Operating a fixed-wing UAV from a ship like the Juan Carlos I requires precise launch and recovery adaptations. The ship’s flight deck, originally designed for Harrier fighter jets and helicopters, lacks the catapult systems typically used for fixed-wing UAVs. Airbus and Navantia must either develop a dedicated net or arrestor-based recovery system or modify SIRTAP’s software for precision-assisted landings using optical, radar, and inertial navigation cues. Stability during takeoff and landing is further complicated by the ship’s movement, deck pitching, and unpredictable wind patterns, requiring advanced stabilization algorithms and real-time course corrections to ensure successful drone operations in varying sea states.
The flight control software and autonomous guidance system must be modified to integrate with the ship’s aviation coordination framework. This includes adapting the UAV’s autopilot to work with ship-based navigation radars and inertial stabilization systems, ensuring precise positioning even in rough seas. The ability to execute automated landings with AI-assisted adjustments for wind conditions, deck movement, and aircraft deconfliction is critical, especially when operating in a mixed-aircraft environment. With existing air operations including AV-8B Harrier II jets, NH90 helicopters, and SH-60 Seahawk helicopters, the introduction of a UAV requires new air traffic control protocols, ensuring that drone launch and recovery do not interfere with manned aircraft operations.

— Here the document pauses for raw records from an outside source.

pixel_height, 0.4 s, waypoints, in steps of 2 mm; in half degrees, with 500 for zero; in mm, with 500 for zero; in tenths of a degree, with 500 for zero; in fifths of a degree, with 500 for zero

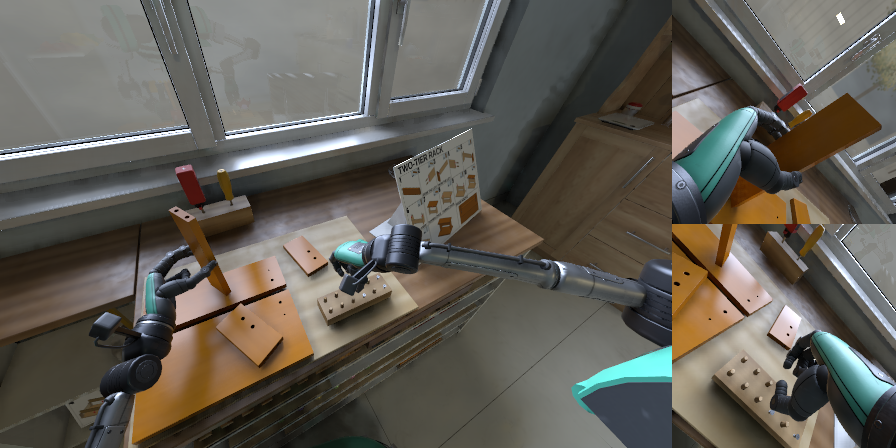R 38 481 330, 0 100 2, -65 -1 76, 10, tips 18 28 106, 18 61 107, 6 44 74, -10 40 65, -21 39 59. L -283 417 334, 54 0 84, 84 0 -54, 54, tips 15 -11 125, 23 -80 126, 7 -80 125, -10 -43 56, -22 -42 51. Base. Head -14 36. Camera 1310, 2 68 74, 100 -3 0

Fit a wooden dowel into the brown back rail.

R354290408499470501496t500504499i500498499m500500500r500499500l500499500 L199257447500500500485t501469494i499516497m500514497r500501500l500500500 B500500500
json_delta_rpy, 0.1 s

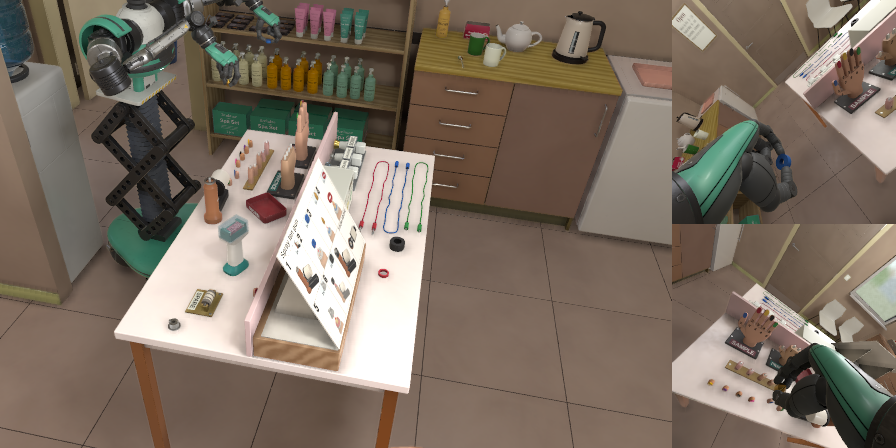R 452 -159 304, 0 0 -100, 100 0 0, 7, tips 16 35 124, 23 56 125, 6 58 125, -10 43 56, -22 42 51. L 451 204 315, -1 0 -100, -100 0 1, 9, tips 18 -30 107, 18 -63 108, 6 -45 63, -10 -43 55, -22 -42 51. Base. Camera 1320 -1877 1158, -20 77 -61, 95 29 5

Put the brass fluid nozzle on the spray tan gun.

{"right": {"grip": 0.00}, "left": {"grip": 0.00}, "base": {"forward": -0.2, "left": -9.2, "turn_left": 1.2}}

Expanding the ISR capabilities of Juan Carlos I, SIRTAP will provide beyond-line-of-sight reconnaissance, essential for anti-submarine warfare, maritime interdiction, amphibious assault coordination, and early warning threat detection. The UAV’s ability to track surface contacts, monitor littoral zones, and relay real-time intelligence to deployed forces significantly extends the ship’s operational reach, reducing reliance on traditional airborne surveillance assets. With its multi-sensor payload, including electro-optical, infrared, and maritime radar systems, SIRTAP can detect and track naval threats, identify irregular maritime activity, and provide force protection against asymmetric threats such as swarm drone attacks or small fast-attack craft.
The integration of an automated launch and recovery system (ALRS) will be essential for enabling repeatable, reliable UAV operations at sea. The lack of a dedicated runway means SIRTAP will require either a shipborne recovery system using arresting cables, nets, or a robotic arm-assisted capture mechanism, or modifications that allow short-roll landings on the deck with rapid retrieval. Launch operations must also account for deck stability, wave motion, and wind interference, requiring adaptive flight control settings based on real-time meteorological and ship movement data.
With increasing reliance on network-centric warfare, ensuring secure UAV communication and data sharing within the Spanish Navy’s fleet-wide tactical network is crucial. SIRTAP’s integration must support multi-platform interoperability, allowing data to be distributed not just to the Juan Carlos I but also to supporting assets such as frigates, offshore patrol vessels, and allied maritime task forces. To achieve this, Airbus and Navantia will likely implement tactical datalink protocols similar to NATO’s Link 16 or Link 22 standards, ensuring that ISR feeds can be shared with joint and coalition forces for enhanced situational awareness and coordinated mission execution.
The introduction of SIRTAP aboard Juan Carlos I represents a technological leap in Spanish naval doctrine, marking the first true integration of a tactical UAV into a Spanish Navy amphibious and power projection platform. Beyond its immediate ISR benefits, the program paves the way for future UAV deployments across Spain’s surface fleet, including potential applications aboard the F-110 frigates and BAM offshore patrol vessels. The knowledge gained from integrating a fixed-wing UAV into a naval aviation environment will inform future unmanned combat aerial vehicle (UCAV) programs, shaping the next generation of manned-unmanned teaming (MUM-T) concepts in Spanish maritime operations.